0👍
first of all, I need to correct myself, dispatch is an action, it is asynchronous, so you’re correct to use promises with them. (I’m used to mapping actions, so I don’t see them much)
anyway, the point of promises was to alleviate the “callback hell”. so if your structure is nested like this:
- action
- action
- action
- action
- action
- action
you’re defeating the point of using a promise in the first place.

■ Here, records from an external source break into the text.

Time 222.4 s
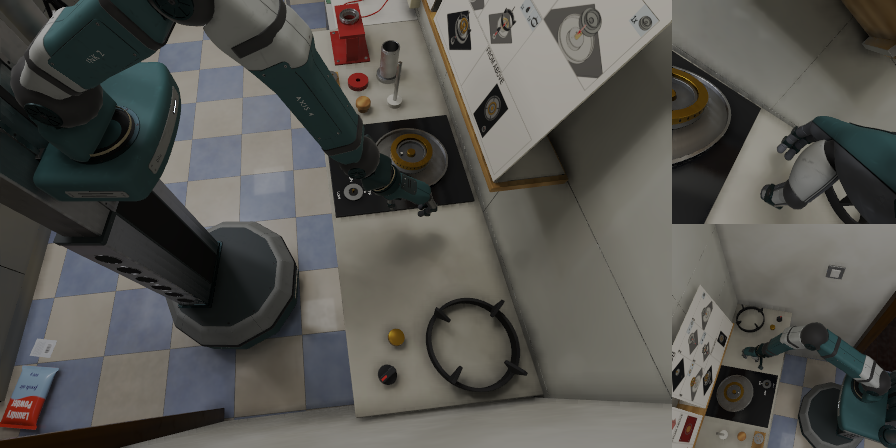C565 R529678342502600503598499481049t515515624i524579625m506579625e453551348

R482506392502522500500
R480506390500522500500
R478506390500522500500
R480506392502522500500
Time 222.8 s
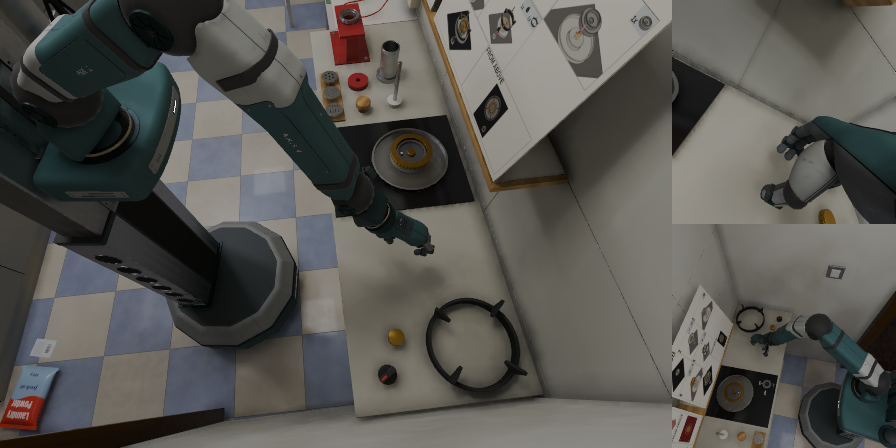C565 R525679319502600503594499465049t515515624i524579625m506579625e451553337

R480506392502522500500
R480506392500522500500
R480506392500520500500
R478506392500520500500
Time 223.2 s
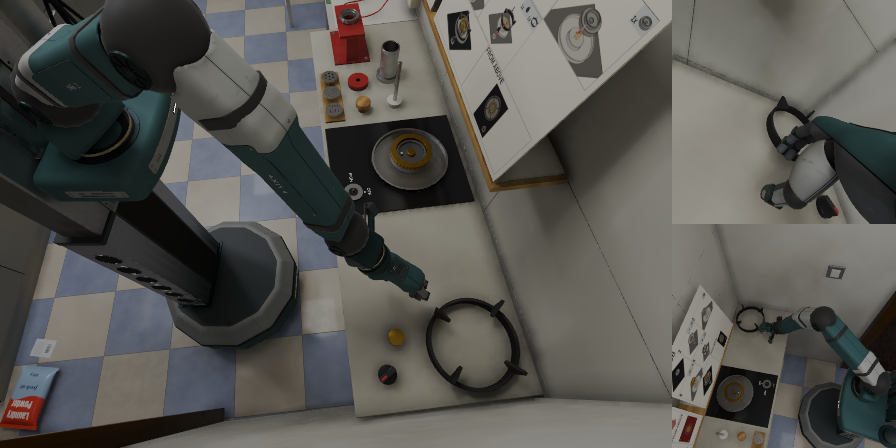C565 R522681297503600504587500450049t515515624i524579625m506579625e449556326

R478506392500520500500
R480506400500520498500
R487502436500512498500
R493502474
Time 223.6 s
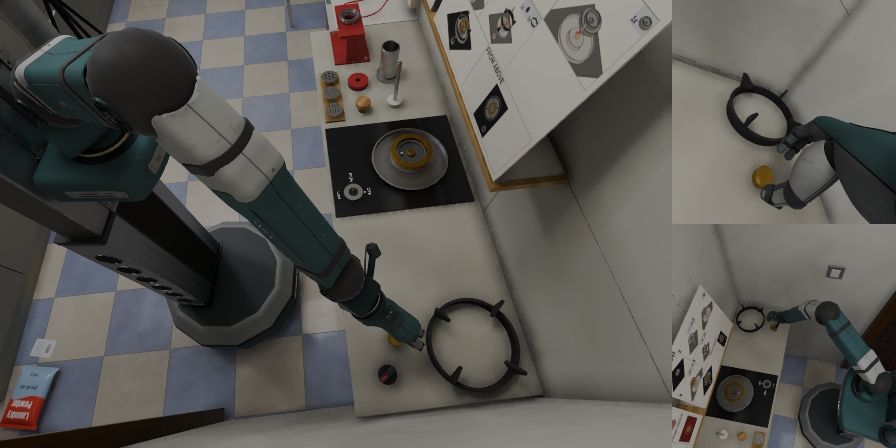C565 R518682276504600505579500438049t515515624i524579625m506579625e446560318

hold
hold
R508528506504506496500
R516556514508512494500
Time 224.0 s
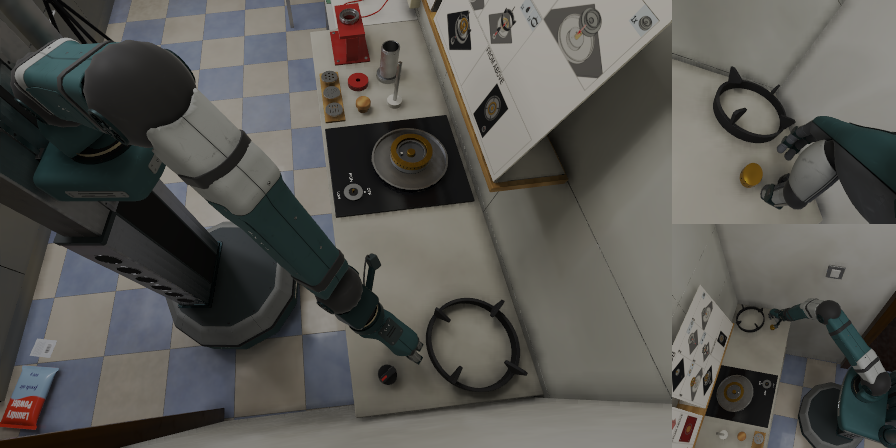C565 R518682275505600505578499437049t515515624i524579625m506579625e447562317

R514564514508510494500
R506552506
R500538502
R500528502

Instead the point is to chain them in a readable fashion like so
- action
- action
- action
- action
actions: {
loadRoamingHistory: function loadRoamingHistory(context, roamingFilter): Promise<Array<RoamingHistoryEvent>> {
return store.dispatch('network/loadNetworks')
.then(() => {
return store.dispatch('country/loadCountries')
})
.then(() => {
return providerApi.loadRoamingHistory(roamingFilter)
})
.then(data => {
// read already loaded networks and countries from store
let networks = context.rootState.network.networks;
let countries = context.rootState.country.countries;
// .. some data processing using informations from
// networks and countries request, that are not allways available at this point..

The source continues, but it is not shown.